The Best (Dead) Father Stories
Art credit: Alice Neel
Today is my father’s birthday. He died over twenty years ago and far too young.
In 2017, I wrote a piece about him that was published in the anthology
Sleep is a Beautiful Color. Afterward, SmokeLong Quarterly asked me to send them a list of my favorite flashes. Here are some of the best stories on fathers, dead or alive.
“My Father Took Me To Watch”
by Mai Nardone (in Tin House)
Nardone startles me with her first sentence. She exposes her father’s callousnesss in one sure stroke. The story gets even more haunting as she writes about the responsibility of being a first-born and what it means to keep secrets from your “noosed mother.” A cruel but beautiful read.
“Letter to a Funeral Parlor”
by Lydia Davis (in The Collected Stories Of Lydia Davis, excerpt made available by NPR).
Davis always inspires me, so a list without her would be incomplete. In this flash, she expresses the anguish of grief by focusing on the absurdity of how we deal with our death. Who can disagree when she writes: “Cremains sounds like something invented as a milk substitute in coffee, like Cremora, or Coffee-mate.”
“Sometimes My Father Comes Back from the Dead”
by Steve Edwards (in SmokeLong Quarterly)
It’s easy to love a good ghost story. What I admire in Edward’s flash is the optimism in the narrator’s voice and the perceived innocence of his father’s presence. It makes me wish my own father would drop by more often, so I could love him without reserve.
“Relic” by Aubrey Hirsch
(in The Journal of Compressed Creative Arts)
Hirsch’s narrator possesses a seducing reticence. By focusing on a dining room table, she tells us about her father’s tragedy and her response to it. It’s a talent to let something as hard as wood reveal so much emotion.
“Father’s Return from War. Topics”
by Horia Gârbea (in Words Without Borders)
What can you know about a father who goes to war while you, the child, stays behind? What can you imagine? In this ingenious story by Gârbea, we are treated to nine versions of a history that leaves me wondering how many of them are mutually exclusive.
“Timbre and Tone”
by Sudha Balagopal (in Jellyfish Review)
In Balagopal’s flash about a father’s funeral she brilliantly shows the mystery our parents are to us. Here’s a daughter who tries to figure them out, pin them down, so that by her understanding their actions might hurt her less. But in the end, they keep surprising her, which, surprisingly, comes as a relief.
“Lessons” by Justin Torres
(in We the Animals, excerpt in Granta)
You can debate whether the chapters in We the Animals are separate stories, but I read them as such, so I could include one on my list.

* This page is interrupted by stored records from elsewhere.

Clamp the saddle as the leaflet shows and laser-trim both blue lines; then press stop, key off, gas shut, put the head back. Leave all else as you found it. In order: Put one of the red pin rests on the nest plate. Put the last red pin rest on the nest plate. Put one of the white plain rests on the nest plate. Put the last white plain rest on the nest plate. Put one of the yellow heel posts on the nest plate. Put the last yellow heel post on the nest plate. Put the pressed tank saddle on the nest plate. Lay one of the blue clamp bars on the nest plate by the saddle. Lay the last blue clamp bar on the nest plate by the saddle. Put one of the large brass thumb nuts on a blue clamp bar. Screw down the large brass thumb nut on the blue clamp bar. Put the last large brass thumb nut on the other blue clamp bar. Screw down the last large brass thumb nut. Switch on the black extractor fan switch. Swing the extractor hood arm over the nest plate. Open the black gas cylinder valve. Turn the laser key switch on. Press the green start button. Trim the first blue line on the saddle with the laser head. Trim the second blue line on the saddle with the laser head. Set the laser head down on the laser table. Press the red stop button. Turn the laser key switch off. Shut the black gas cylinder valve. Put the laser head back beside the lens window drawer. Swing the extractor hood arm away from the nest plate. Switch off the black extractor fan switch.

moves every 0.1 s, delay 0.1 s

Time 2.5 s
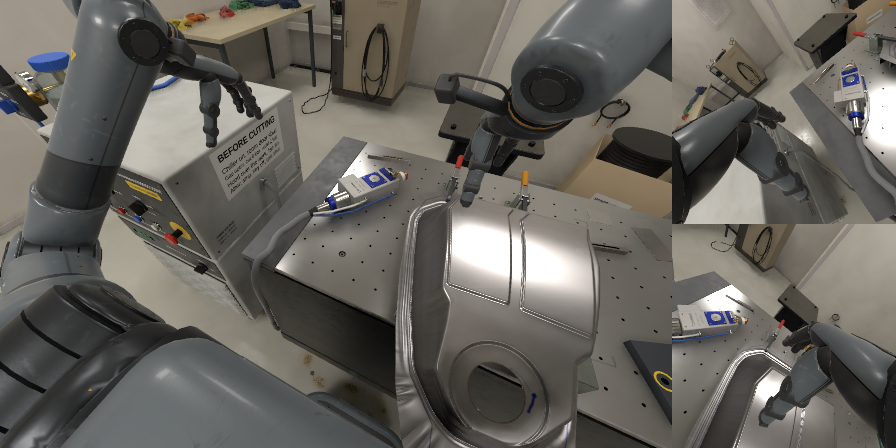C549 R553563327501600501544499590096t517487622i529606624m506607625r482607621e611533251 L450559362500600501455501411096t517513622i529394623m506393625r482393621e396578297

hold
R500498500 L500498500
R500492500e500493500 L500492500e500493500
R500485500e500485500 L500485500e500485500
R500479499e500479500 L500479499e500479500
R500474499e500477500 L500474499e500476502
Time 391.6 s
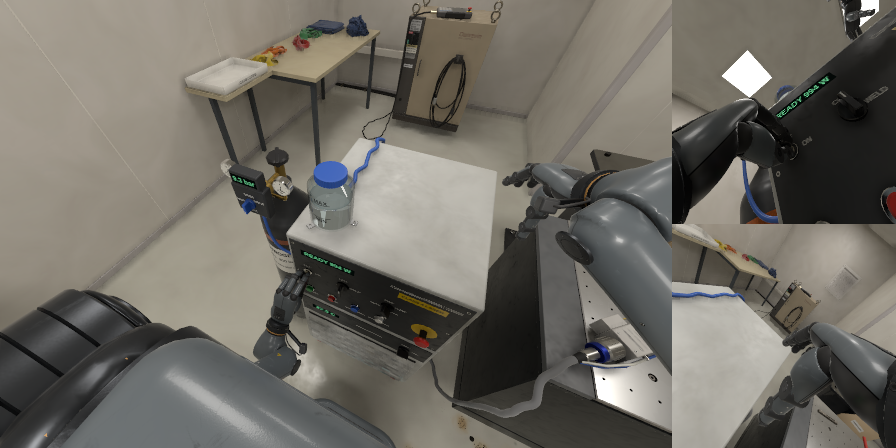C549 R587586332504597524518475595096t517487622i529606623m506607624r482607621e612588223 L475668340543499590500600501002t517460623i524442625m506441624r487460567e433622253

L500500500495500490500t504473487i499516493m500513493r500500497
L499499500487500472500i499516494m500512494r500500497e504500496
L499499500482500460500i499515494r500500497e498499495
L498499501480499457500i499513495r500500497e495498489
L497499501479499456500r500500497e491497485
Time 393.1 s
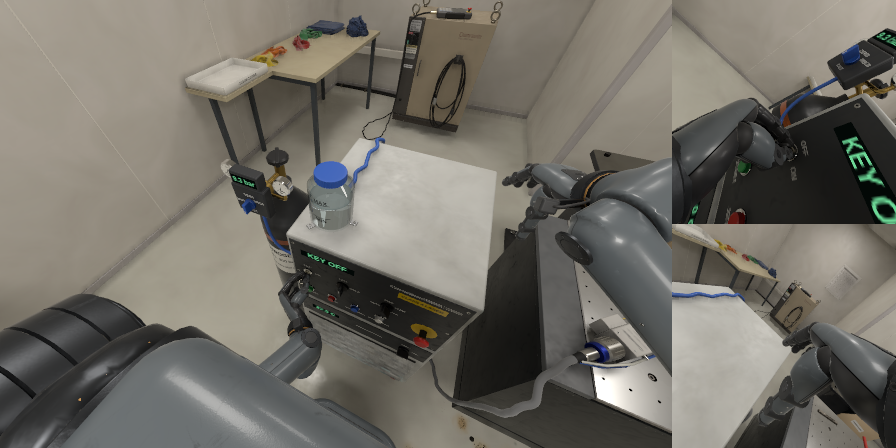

Torres writes beautifully and honestly about a father who, despite his flawed character and bad behavior, is hard to hate.
“The Hand That Wields The Priest”
by Emily Devane (in Bath Flash Fiction Award)
In Devane’s story an entire relationship between a father and his daughter is transformed by one well-chosen scene. “That night, his hand felt different on my head.” I feel it, too.
“Empire State Building”
by James Yates (in matchbook)
Should we hate or love our fathers for their lies, their exaggerations, their obsessions? In this touching story by Yates, in which more is said than written, I am left pondering that interesting question.
“Candles”
by Paul Maliszewski (in Gulf Coast)
Stories about fathers are often about authority. Maliszewski strikingly shows how a son deals with the authority of both church and father, and how he finds invisible ways to be defiant.
“Reunion”
by John Cheever (in The Stories of John Cheever)
My father was the opposite of the man in Cheever’s story, but when I read this flash, I am the naive son who is so excited about meeting his father until … oh, just read it, if you haven’t already.
Did I miss any great stories on (dead) fathers? Please let me know!